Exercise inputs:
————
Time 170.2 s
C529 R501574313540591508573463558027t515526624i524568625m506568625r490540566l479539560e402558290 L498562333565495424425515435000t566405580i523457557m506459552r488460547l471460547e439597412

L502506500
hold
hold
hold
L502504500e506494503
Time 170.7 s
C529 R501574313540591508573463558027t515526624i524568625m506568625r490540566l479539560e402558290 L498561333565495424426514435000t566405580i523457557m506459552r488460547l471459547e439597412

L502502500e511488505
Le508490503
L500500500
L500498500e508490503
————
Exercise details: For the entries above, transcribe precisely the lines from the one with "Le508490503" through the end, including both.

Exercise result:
Le508490503
L500500500
L500498500e508490503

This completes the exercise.